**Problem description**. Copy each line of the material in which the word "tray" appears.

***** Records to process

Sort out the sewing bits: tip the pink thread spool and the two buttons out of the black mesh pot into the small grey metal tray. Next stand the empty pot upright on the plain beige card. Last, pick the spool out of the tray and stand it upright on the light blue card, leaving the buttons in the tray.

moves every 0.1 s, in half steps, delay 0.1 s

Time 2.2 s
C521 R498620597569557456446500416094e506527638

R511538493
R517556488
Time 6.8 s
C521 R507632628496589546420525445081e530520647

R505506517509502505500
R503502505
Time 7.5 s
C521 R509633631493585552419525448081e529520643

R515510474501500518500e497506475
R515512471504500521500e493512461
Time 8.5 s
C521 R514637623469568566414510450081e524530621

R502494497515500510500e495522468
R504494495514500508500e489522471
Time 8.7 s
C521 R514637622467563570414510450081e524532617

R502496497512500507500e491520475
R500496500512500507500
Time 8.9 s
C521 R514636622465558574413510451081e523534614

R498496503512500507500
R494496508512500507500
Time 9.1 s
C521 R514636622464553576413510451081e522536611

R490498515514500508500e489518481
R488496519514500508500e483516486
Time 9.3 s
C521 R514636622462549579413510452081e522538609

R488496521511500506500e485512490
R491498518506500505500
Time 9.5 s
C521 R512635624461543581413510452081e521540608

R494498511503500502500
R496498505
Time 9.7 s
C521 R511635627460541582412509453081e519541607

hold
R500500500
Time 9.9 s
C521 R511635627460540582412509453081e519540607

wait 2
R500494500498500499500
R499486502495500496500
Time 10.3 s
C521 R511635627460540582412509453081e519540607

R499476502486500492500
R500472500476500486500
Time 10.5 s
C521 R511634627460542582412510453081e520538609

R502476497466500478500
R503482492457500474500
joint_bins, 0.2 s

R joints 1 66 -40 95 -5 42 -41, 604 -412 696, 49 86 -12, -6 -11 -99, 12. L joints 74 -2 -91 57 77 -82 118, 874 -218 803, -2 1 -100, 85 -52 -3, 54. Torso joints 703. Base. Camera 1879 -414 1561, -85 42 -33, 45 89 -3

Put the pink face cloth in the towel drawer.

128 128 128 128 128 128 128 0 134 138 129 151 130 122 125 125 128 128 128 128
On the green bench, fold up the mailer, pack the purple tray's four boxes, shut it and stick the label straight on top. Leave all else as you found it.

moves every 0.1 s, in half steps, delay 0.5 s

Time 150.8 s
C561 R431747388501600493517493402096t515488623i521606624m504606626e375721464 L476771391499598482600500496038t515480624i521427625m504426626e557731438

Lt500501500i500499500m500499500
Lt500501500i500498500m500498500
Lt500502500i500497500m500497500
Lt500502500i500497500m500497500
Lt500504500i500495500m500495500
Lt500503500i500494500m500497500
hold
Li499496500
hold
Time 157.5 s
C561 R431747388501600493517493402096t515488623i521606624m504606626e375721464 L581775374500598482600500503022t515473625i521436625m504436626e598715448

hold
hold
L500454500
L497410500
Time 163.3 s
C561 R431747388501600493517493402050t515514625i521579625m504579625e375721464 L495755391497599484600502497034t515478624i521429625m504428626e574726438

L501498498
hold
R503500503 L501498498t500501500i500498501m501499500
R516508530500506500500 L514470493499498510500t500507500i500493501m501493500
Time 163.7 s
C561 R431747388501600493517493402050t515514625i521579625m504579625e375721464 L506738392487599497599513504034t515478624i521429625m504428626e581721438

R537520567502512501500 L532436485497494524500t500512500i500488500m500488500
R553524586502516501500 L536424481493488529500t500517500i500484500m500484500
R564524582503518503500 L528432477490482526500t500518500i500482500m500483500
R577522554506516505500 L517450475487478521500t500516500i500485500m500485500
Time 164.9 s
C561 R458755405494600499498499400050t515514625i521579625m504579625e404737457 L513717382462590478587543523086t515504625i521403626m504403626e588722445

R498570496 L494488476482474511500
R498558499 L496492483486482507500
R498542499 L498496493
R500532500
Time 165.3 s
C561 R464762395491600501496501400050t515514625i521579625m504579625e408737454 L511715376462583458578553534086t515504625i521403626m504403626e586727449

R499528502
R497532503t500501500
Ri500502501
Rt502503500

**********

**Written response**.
Sort out the sewing bits: tip the pink thread spool and the two buttons out of the black mesh pot into the small grey metal tray. Next stand the empty pot upright on the plain beige card. Last, pick the spool out of the tray and stand it upright on the light blue card, leaving the buttons in the tray.
On the green bench, fold up the mailer, pack the purple tray's four boxes, shut it and stick the label straight on top. Leave all else as you found it.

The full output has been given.